29 Eylül 2021 Çarşamba

SpringData JPA JpaRepository ile @Query ve Stream - Batch İşler İçin Uygundur

Giriş
Veri tabanından veri çekmek için genellikle şu 3 yoldan birisi kullanılıyor
1. Loading everything at once : Bellek yetmeyebilir
2. Using Paging/Slicing : Veriyi dolaşmak için kod yazmak gerekir
3. Using Streams : En kolay yöntem bu

Ne Zaman Stream Kullanılabilir
Açıklaması şöyle. Yani normalde Optional veya List döndürülür ancak Sonuç listesi çok büyükse Stream döndürülebilir
Spring Data JPA repositories in their default setup expects to return instances of either Optional or List, meaning that the result set will be lifted into memory and mapped to your model object. This works well for many use cases, but when the result set becomes very large (> 100,000 records) or the result set size isn’t known in advance, memory will become a problem. Enter Stream.

Kullanım
Stream yöntemin gerçekleşmesi için JPA 2.2'deki Query arayüzünün getResultStream() metodu kullanılıyor.

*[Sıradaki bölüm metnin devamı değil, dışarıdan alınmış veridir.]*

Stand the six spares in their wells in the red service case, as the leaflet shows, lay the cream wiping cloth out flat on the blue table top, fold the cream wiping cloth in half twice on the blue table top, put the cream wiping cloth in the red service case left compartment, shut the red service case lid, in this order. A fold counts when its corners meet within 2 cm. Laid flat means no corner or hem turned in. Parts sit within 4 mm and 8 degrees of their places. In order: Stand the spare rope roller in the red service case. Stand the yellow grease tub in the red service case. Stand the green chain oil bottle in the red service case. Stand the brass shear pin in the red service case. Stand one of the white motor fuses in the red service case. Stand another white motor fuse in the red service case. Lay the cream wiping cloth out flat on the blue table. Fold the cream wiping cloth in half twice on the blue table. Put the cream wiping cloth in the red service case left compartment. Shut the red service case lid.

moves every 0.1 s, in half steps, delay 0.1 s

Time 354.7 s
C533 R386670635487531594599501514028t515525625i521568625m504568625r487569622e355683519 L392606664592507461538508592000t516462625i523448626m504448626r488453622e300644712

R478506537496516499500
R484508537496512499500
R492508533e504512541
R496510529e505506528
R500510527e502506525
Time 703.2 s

Eğer sadece JPA kullanıyorsak şöyle yaparız
Stream<Author> authors = em.createQuery("SELECT a FROM Author a", Author.class)
  .getResultStream();
Spring ile şöyle yaparız
@Repository
public interface EmployeeRepository extends JpaRepository<Employee, Integer> {

  Stream<Employee> findByHireDateBetween(LocalDate from, LocalDate to);
}

@Autowired
private EmployeeRepository employeeRepo;

@Transactional(readOnly = true)
public void exportEmployees(LocalDate hireDateFrom, LocalDate hireDateTo) {
  try (Stream<Employee> employees = employeeRepo.findByHireDateBetween(hireDateFrom,
                                                                       hireDateTo)) {
    employees.forEach(this::mapAndWrite);
  }
}

private void mapAndWrite(Employee from) {
  ...
}
Eğer N +1 Select problemi varsa şöyle yaparız
@Entity
public class Employee {
  ...

  @OneToMany(mappedBy = "employeeId", cascade = CascadeType.ALL, orphanRemoval = true)
  private Set<Salary> salaries;

  @OneToMany(mappedBy = "employeeId", cascade = CascadeType.ALL, orphanRemoval = true)
  private Set<Title> titles;
}

@Repository
public interface EmployeeRepository extends JpaRepository<Employee, Integer> {

  @Query("SELECT DISTINCT e from Employee e "
         + "LEFT JOIN FETCH e.salaries "
         + "LEFT JOIN FETCH e.titles "
         + "WHERE e.hireDate BETWEEN ?1 AND ?2 "
         + "ORDER BY e.employeeId")
  @QueryHints(value = {
    @QueryHint(name = HINT_FETCH_SIZE, value = "" + Integer.MIN_VALUE),
    @QueryHint(name = HINT_CACHEABLE, value = "false"),
    @QueryHint(name = HINT_READONLY, value = "true"),
    @QueryHint(name = HINT_PASS_DISTINCT_THROUGH, value = "false")
  })    
  Stream<Employee> findByHireDateBetween(LocalDate from, LocalDate to);
}
- Burada join yapıldığı için Employee nesnesi veri tabanından birden fazla gelir. Bunu engellemek için DISTINCT kullanılır
- LEFT JOIN FETCH ile child nesneler eager yüklenir
- ORDER BY niçin lazım tam anlamadım

Genel kullanım için açıklama şöyle
- Any stream operation must be wrapped in a transaction. Spring will throw an exception otherwise
- A stream is created by Spring Data JPA but must be closed by you. A stream keeps a cursor to the result set open since it can’t know when the result set has been consumed. If not closed you will run out of cursors in the database. Use try-with-resources or call close on the stream.
- Forward operations only. A stream can only be consumed once
Yani 
1. Stream mutlaka kapatılmalı
2. Stream'i işleyen kod @Transactional olmalı
3. İşlenen nesne EntityManager'dan detach() çağrısı ile çıkarılmalı
4. N+1 Select problemine dikkat edilmeli


Diğer Parametreler
@QueryHint parametresi de önemli. Kullanılan bazı şeyler şöyle

- HINT_FETCH_SIZE ile bir seferde getirilecek kayıt sayısı belirtilir.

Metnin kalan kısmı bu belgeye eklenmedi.